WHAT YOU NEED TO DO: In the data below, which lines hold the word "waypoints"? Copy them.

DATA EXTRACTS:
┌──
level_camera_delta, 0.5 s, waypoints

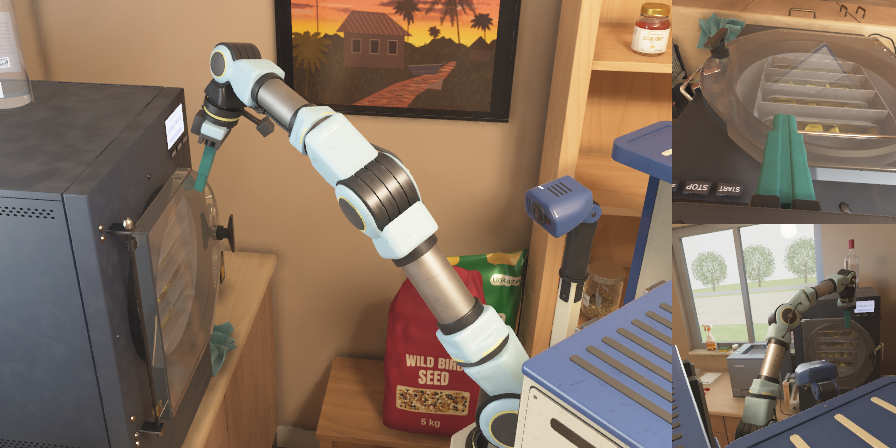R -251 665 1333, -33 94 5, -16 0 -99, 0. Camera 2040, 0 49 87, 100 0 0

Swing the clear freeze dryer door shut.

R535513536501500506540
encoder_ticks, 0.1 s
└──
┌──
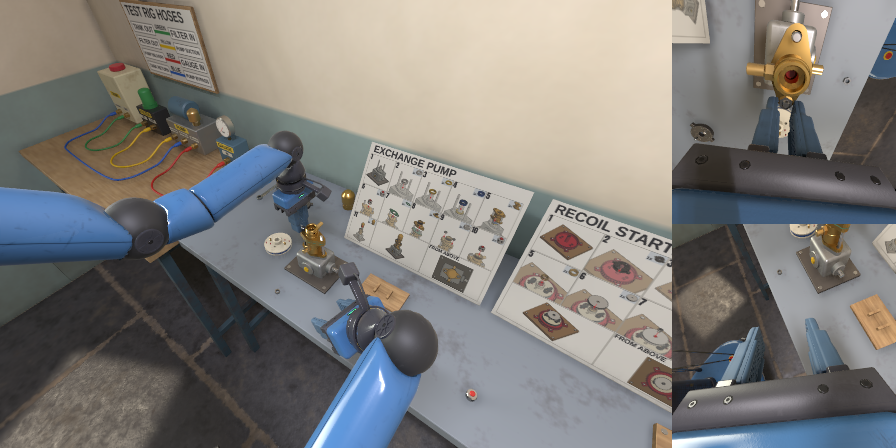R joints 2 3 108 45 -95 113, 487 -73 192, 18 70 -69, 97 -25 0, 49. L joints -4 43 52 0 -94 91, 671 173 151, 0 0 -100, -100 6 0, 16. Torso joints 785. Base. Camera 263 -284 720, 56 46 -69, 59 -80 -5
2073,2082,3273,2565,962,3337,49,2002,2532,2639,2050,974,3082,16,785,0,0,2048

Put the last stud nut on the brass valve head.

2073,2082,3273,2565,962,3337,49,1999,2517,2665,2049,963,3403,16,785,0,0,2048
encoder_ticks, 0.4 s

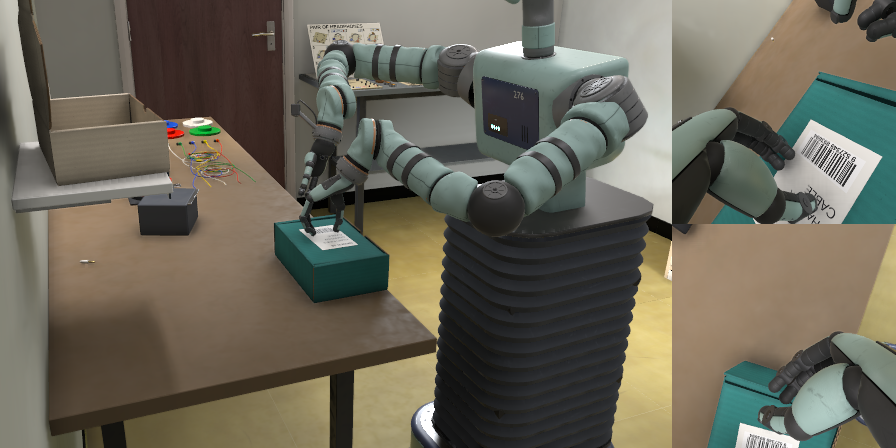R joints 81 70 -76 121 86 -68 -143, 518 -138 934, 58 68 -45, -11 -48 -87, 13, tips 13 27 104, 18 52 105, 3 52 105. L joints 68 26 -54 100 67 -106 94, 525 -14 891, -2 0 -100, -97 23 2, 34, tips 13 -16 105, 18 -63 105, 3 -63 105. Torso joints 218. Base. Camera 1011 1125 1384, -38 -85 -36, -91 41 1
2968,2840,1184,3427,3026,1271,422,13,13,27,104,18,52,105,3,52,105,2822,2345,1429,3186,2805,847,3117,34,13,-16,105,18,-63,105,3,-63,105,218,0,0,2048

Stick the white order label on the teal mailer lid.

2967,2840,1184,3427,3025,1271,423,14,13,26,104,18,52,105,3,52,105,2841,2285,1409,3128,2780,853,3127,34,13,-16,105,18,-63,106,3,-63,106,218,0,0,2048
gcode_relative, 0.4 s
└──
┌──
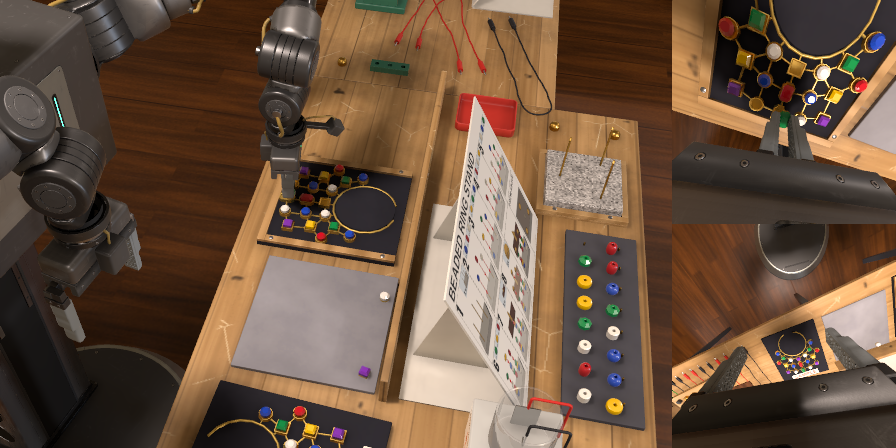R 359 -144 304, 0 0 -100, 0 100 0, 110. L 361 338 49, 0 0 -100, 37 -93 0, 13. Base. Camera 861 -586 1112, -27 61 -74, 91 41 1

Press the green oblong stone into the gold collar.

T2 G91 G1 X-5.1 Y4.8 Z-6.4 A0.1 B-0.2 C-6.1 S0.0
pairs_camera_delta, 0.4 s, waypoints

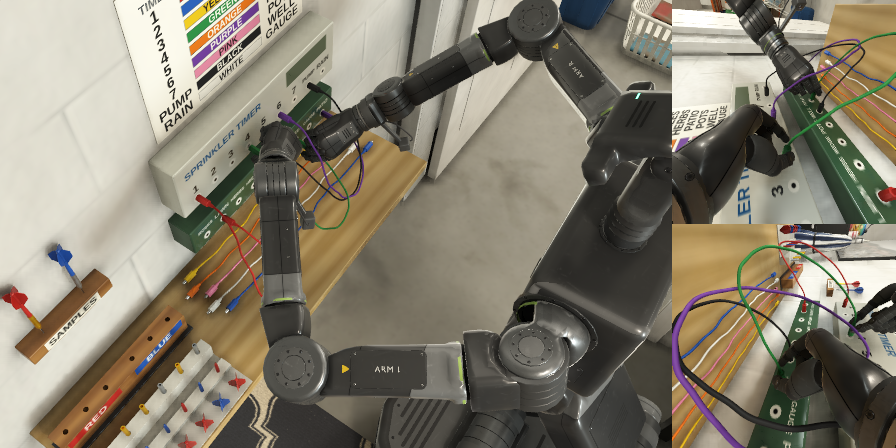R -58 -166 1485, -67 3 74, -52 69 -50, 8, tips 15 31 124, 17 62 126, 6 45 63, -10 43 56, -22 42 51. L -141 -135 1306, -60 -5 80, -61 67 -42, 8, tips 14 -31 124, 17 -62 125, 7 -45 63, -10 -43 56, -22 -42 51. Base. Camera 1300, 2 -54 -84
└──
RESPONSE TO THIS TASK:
level_camera_delta, 0.5 s, waypoints
pairs_camera_delta, 0.4 s, waypoints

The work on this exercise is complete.